The final foothold of all methods is in the processing of point clouds. The environmental perception of autonomous driving also needs to process the data from LiDAR, perceive the specific target in the point clouds scanned by the LiDAR, and provide corresponding strategies. Directly processing the dynamic objects in the point clouds can avoid the influence of the dynamic environment on the construction of the map. Currently, for the acquisition of data to study specific targets in autonomous robots, most applications use 64-line [13] or above LiDAR. According to the number of lines, LiDAR can be divided into single-line, 4-line, 16-line, 64-line, 128-line, etc. As the number of lines increases, the number of points in the point clouds obtained by the LiDAR continues to increase. The difficulty in the instance segmentation of the point clouds decreases, but the cost also increases. The price of 64-line LiDAR is about three times than that of 16-line LiDAR. Autonomous robots typically use 16-line LiDAR for development and research. The number of points obtained by 16-line LiDAR is one fourth of 64-line LiDAR. A comparison between sparse point clouds and dense point clouds is shown in Figure 2. For data with sparse point clouds, there are also fewer features of the target in Figure 2. Currently, there is relatively little research on instance segmentation for sparse point clouds. In reality, the use of 16-line LiDAR is much more common than that of 64 and 128-line LiDAR.
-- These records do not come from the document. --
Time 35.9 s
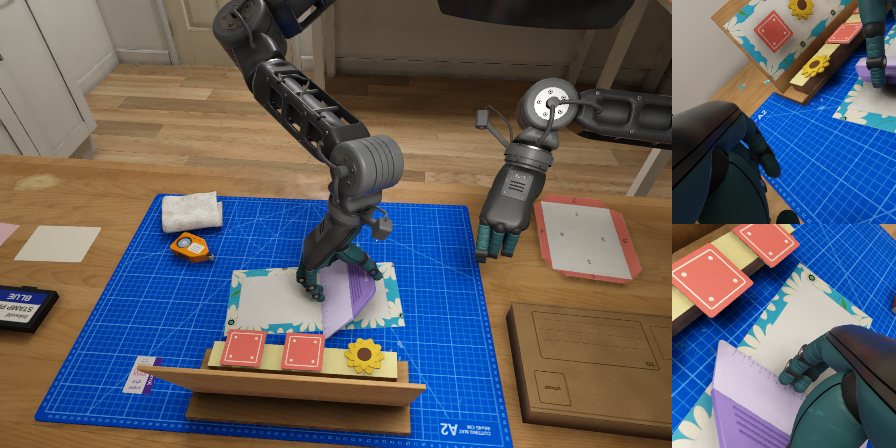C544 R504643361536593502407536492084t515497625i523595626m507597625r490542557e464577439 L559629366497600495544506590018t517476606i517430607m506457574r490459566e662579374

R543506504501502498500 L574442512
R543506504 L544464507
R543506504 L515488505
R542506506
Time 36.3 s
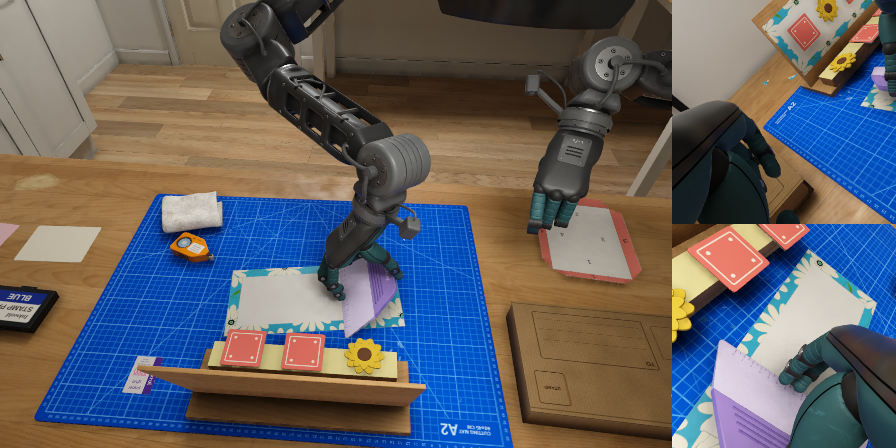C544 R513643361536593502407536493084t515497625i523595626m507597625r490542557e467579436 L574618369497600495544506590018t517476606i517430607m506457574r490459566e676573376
Thus, we propose a solution for instance segmentation of sparse point clouds. In general, sparser point clouds have fewer features and it is difficult to recognize target objects with the naked eye, making manual annotation more difficult. To address this issue, we propose a scheme for the instance segmentation and annotation of sparse point clouds using integrated spatio-temporal information. Overall, the contributions of this paper are as follows. First, a new point clouds annotation method is proposed to provide a large amount of data for point clouds instance segmentation model training. Secondly, we propose a novel spatio-temporal encoding and decoding, and incorporate spatio-temporal semantic loss into the instance segmentation model. The segmentation results have significantly improved compared to when they were not introduced. Finally, we propose spatio-temporal information splitting to generate instance segmentation results for sparse point clouds.
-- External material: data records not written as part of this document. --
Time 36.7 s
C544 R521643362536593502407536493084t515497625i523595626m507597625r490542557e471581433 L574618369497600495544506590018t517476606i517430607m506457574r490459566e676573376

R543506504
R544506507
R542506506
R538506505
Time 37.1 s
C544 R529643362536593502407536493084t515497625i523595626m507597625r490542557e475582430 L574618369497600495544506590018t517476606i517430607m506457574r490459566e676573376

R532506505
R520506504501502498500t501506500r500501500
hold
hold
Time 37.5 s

The remainder of this paper is organized as follows. After presenting the related work, we present methods for the creation of datasets and object-specific instance segmentation in the point clouds of dynamic environments, followed by the experimental description, discussion and conclusions in this section.

2. Related Work

2.1. Point Clouds Instance Segmentation

The top-down proposal based approach is done based on zones, and then the objects are segmented within each zone. Because the point clouds has the characteristic of data irregularity, Yi et al. [14] propose a top-down method, the resulting proposals are highly characteristic, and the overall network is based on PointNet. In addition to this, some studies also consider RGB information. Hou et al. [15] present 3D semantic instance segmentation network (3DSIS). The network fuses the RGB information of the view, and works with the geometry information to predict the bounding box and predict the instance. Yang et al. [16] propose a new network which breaks away from the traditional anchor points, the method does not use non-maximum suppression, and a classifier to classify each point is selected to achieve object segmentation. Liu et al. [17] present a network which can extract the approximate instance center of each object, and then sample the results to get the desired instance. Proposal based methods process each target proposal independently without interference from other instances. However, proposal based methods struggle to generate high-quality proposals, because the acquired point exists on the surface of the object.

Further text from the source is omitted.